Localization phenomena in geological settings

Martin Paesold

    Research output: ThesisDoctoral Thesis

    266 Downloads (Pure)


    This thesis explores localization in geological applications in the context of multi-physics, nonequilibrium systems. The term multi-physics refers to systems that contain a mix of physical processes that are allowed to operate simulateneously. The thesis begins with an investigation of purely mechanical systems and reviews localized structures stemming from material nonlinearities. In later chapters further processes are considered and nonlinear effects due to feedback mechanisms are studied and we describe how these feedback mechanisms can lead to fascinating spatio/temporal structures.

    The simplest model considered here is that of a strut on aWinkler type foundation and it is well known that depending on the foundation characteristics various localized buckling patterns can emerge if the strut is under compression. Owing to the steady movement of tectonic plates the strut is deformed at a constant rate. We investigate how the buckling pattern evolves over time and offer qualitative interpretations of the observed behaviour.
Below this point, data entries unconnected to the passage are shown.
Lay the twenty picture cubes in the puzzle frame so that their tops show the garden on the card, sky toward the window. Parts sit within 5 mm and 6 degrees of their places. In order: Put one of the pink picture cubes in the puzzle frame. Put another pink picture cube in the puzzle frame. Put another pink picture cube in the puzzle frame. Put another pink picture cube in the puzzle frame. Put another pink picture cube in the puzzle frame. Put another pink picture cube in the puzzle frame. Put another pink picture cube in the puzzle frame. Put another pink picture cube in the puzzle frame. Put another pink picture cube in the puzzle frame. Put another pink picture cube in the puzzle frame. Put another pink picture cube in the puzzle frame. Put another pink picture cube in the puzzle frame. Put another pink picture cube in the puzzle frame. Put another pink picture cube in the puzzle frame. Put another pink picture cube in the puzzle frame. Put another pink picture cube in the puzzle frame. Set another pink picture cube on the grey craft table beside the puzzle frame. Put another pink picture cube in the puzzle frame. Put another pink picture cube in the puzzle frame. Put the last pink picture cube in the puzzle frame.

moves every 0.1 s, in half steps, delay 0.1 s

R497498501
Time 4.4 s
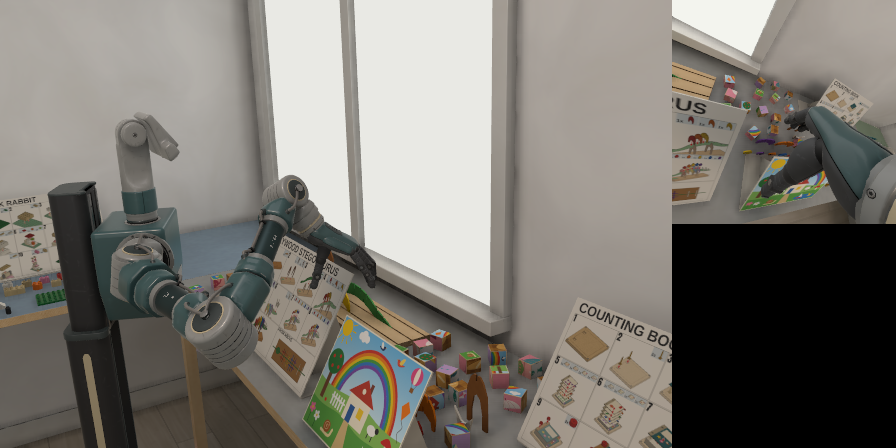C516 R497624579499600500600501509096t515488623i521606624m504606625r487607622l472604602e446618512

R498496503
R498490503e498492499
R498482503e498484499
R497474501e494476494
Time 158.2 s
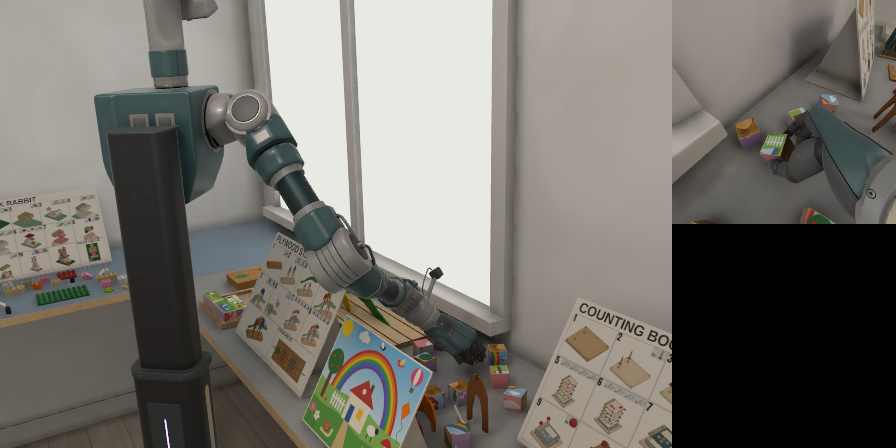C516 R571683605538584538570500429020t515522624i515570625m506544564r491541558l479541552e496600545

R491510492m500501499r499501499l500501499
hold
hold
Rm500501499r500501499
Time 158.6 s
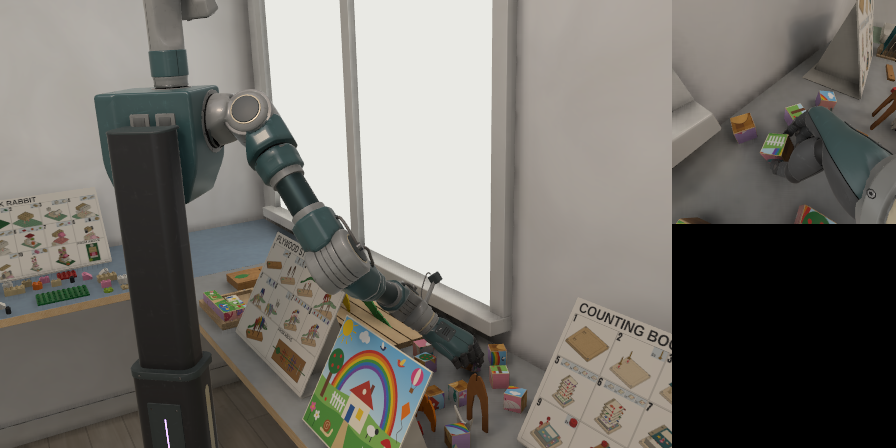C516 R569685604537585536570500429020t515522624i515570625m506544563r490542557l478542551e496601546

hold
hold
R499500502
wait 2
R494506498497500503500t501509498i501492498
    Other localization patterns encountered in geological applications are the formation of shear zones. The chapter on energy based localization criteria introduces a generalization to the slip line field theory for application in such problems. The new formulation proposes a thermodynamic continuum-mechanic framework that fulfils the energy balance under consideration of the second law. The energy balance admits multiple steady states and, thus, this approach allows us to identify a critical mechanical dissipation parameter, here called the Gruntfest number, which separates loading conditions that lead either to homogeneous or localized plastic deformation. The geometry of the localized failure follows the generalized slip line pattern and this is used to simplify the semi-analytical solution of localization problem using the method of characteristics. The result is verified in numerical studies that are performed with the newly developed code REDBACK that is capable to handle thermo-mechanical coupling simultaneously. The structure of REDBACK is detailed here as well.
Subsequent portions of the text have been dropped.